De ‘eeken houtsagersmolen, met zijn houttuijn, genaemt de Leeu’ werd op 29 november 1704 geveild. De molen werd volgens de makelaars in Westzaandam belend ten oosten door de pelmolen De Geregtigheijt, ten westen de zaagmolen De Gerrit van Velzen, ten noorden De Oranjeboom en ten zuiden ‘t Kalfje. Geheel correct waren de mededelingen van de makelaars niet, want de Gerrit van Velzen en De Oranjeboom stonden ten oosten van de Zuiderwatering.
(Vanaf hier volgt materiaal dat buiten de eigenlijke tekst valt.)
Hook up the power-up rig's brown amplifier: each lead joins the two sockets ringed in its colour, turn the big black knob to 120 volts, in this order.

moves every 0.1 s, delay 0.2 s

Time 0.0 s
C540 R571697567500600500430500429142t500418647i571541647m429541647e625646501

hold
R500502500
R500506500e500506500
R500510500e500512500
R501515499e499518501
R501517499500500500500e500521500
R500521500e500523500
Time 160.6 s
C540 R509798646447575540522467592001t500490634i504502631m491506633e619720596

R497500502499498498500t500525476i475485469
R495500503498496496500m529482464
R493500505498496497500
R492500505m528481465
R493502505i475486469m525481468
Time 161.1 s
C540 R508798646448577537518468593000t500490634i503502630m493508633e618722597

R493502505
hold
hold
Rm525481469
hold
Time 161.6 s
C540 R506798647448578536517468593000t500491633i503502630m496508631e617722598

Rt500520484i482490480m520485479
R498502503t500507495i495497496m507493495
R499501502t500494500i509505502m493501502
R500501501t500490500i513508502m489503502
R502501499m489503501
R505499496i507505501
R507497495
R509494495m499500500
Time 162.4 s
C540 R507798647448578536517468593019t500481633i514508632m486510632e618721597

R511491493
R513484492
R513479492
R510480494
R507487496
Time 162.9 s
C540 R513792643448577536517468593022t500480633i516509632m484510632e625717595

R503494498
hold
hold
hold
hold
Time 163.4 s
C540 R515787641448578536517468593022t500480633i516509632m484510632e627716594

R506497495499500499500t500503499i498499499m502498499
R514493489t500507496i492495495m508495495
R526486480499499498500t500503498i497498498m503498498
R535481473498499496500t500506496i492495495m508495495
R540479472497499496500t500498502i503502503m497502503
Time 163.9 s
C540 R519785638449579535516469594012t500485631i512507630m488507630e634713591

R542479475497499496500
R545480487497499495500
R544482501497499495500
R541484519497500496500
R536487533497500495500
De pelmolen De Gerechtigheid stond ten westen van deze vaart. Maar er was ook nog de paltrok De Geregtigheid, die eveneens ten oosten van de Zuiderwatering stond.
Boorsma zegt in Duizend Zaanse Molens ten onrechte dat De Leeuw aan de westkant stond. Hij is ongetwijfeld op het verkeerde been gezet door de mededeling van de makelaars, dat De Leeuw bij de pelmolen De Gerechtigheid stond. Maar in dat geval zijn alle andere genoemde belendingen fout en dat lijkt onwaarschijnlijk.
Maar waar de molen ook stond De Leeuw brulde niet lang meer. De veiling werd een fiasco. Teeuwis Poulusz bood tot f. 650,-, maar de eigenaar stopte de veiling bij een afslag van f. 150,-. De Leeuw werd dus niet verkocht en zal ongetwijfeld spoedig gesloopt zijn.